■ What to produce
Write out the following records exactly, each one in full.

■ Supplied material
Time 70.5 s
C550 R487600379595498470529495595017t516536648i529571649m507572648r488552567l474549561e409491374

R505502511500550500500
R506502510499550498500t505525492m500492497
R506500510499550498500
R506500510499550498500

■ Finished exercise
Time 70.5 s
C550 R487600379595498470529495595017t516536648i529571649m507572648r488552567l474549561e409491374

R505502511500550500500
R506502510499550498500t505525492m500492497
R506500510499550498500
R506500510499550498500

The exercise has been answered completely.